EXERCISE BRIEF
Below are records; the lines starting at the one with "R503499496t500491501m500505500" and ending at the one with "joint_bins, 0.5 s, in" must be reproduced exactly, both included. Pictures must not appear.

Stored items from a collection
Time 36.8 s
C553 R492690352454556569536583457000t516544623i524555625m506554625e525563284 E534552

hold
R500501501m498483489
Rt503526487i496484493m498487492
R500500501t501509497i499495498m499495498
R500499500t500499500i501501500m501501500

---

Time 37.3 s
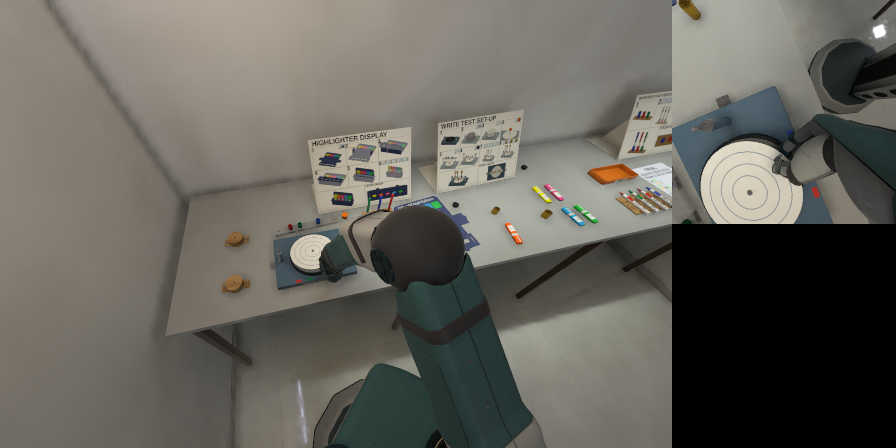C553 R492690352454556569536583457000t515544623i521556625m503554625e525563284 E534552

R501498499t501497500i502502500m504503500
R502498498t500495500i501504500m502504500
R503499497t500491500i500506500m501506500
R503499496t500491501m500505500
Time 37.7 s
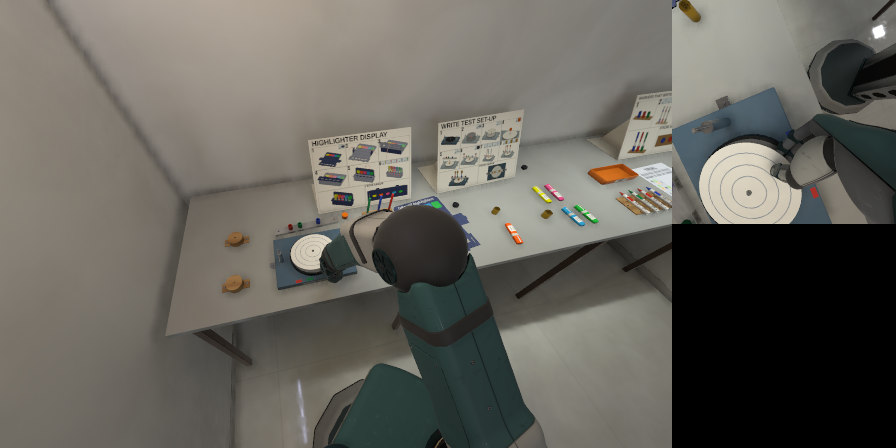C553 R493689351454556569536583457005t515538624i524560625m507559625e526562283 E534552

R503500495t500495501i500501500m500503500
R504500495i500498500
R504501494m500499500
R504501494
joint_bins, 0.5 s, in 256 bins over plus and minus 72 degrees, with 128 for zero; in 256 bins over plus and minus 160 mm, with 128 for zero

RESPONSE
R503499496t500491501m500505500
Time 37.7 s
C553 R493689351454556569536583457005t515538624i524560625m507559625e526562283 E534552

R503500495t500495501i500501500m500503500
R504500495i500498500
R504501494m500499500
R504501494
joint_bins, 0.5 s, in 256 bins over plus and minus 72 degrees, with 128 for zero; in 256 bins over plus and minus 160 mm, with 128 for zero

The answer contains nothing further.